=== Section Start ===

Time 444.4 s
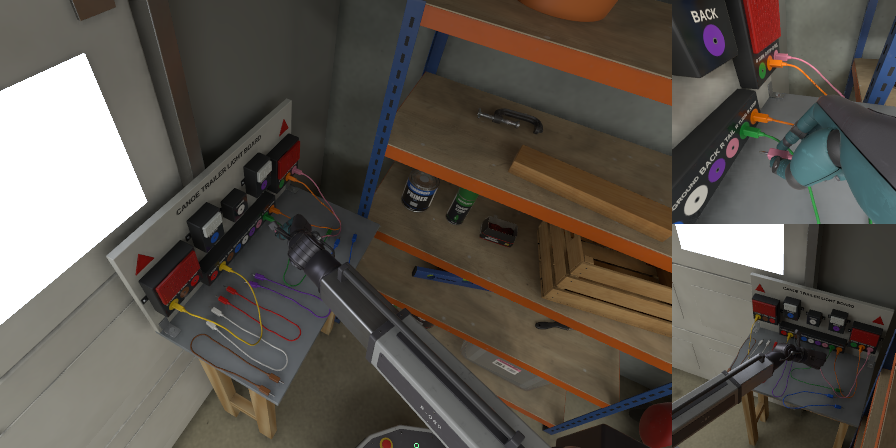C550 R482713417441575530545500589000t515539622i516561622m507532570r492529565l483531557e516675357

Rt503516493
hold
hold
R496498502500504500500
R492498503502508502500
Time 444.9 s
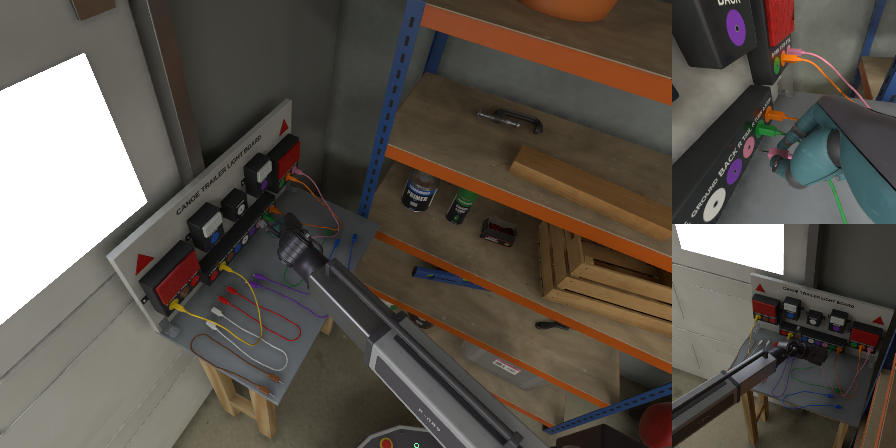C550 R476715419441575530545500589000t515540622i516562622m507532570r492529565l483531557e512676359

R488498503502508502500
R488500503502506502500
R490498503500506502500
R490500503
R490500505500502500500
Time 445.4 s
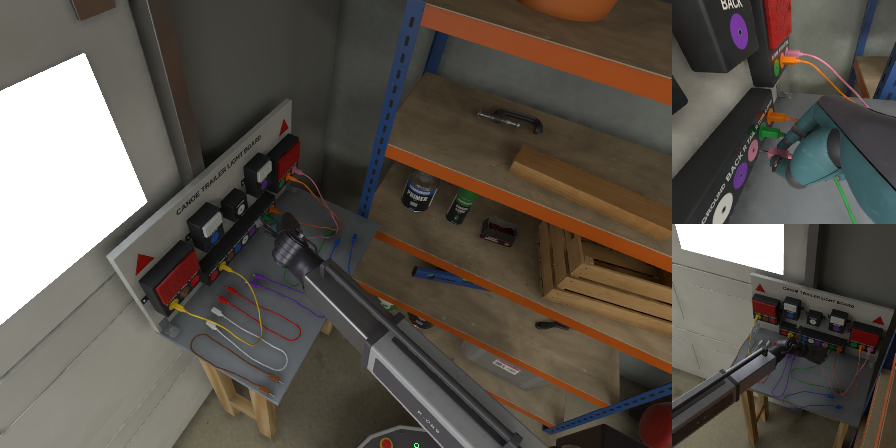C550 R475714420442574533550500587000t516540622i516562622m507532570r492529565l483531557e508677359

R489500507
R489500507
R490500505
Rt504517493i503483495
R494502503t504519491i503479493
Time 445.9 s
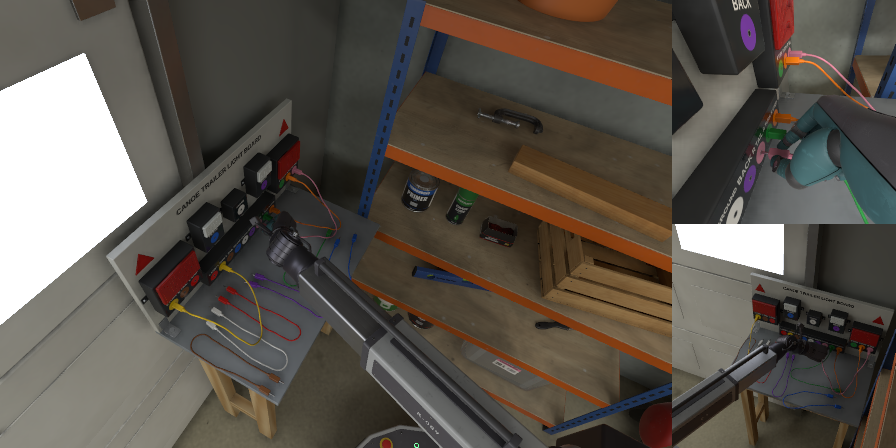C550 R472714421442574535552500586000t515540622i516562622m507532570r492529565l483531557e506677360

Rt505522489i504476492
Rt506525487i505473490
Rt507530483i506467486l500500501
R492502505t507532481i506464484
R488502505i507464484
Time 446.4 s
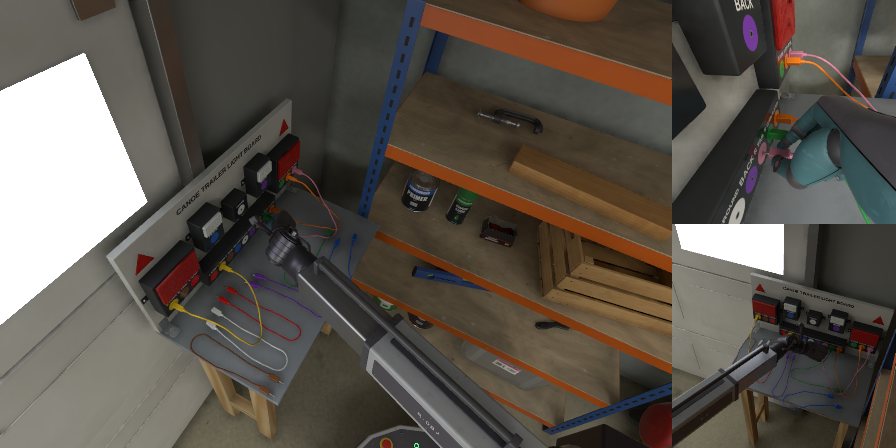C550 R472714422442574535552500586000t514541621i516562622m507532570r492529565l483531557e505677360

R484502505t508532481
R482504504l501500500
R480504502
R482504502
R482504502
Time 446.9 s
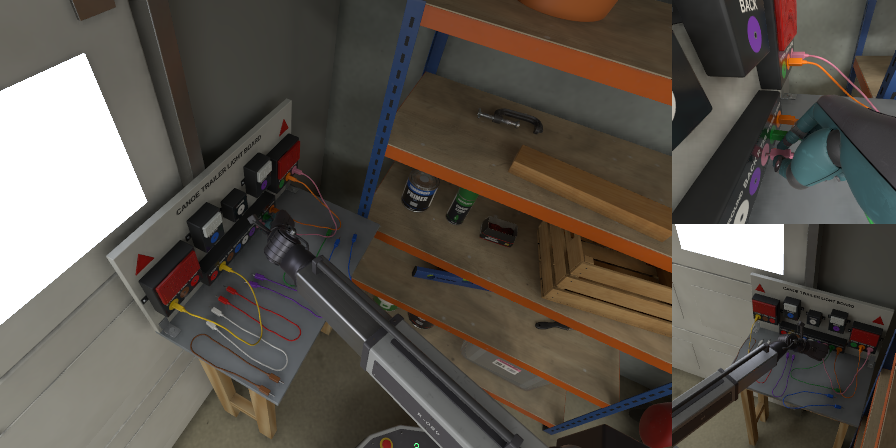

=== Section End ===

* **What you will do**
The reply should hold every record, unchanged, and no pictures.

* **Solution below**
Time 444.4 s
C550 R482713417441575530545500589000t515539622i516561622m507532570r492529565l483531557e516675357

Rt503516493
hold
hold
R496498502500504500500
R492498503502508502500
Time 444.9 s
C550 R476715419441575530545500589000t515540622i516562622m507532570r492529565l483531557e512676359

R488498503502508502500
R488500503502506502500
R490498503500506502500
R490500503
R490500505500502500500
Time 445.4 s
C550 R475714420442574533550500587000t516540622i516562622m507532570r492529565l483531557e508677359

R489500507
R489500507
R490500505
Rt504517493i503483495
R494502503t504519491i503479493
Time 445.9 s
C550 R472714421442574535552500586000t515540622i516562622m507532570r492529565l483531557e506677360

Rt505522489i504476492
Rt506525487i505473490
Rt507530483i506467486l500500501
R492502505t507532481i506464484
R488502505i507464484
Time 446.4 s
C550 R472714422442574535552500586000t514541621i516562622m507532570r492529565l483531557e505677360

R484502505t508532481
R482504504l501500500
R480504502
R482504502
R482504502
Time 446.9 s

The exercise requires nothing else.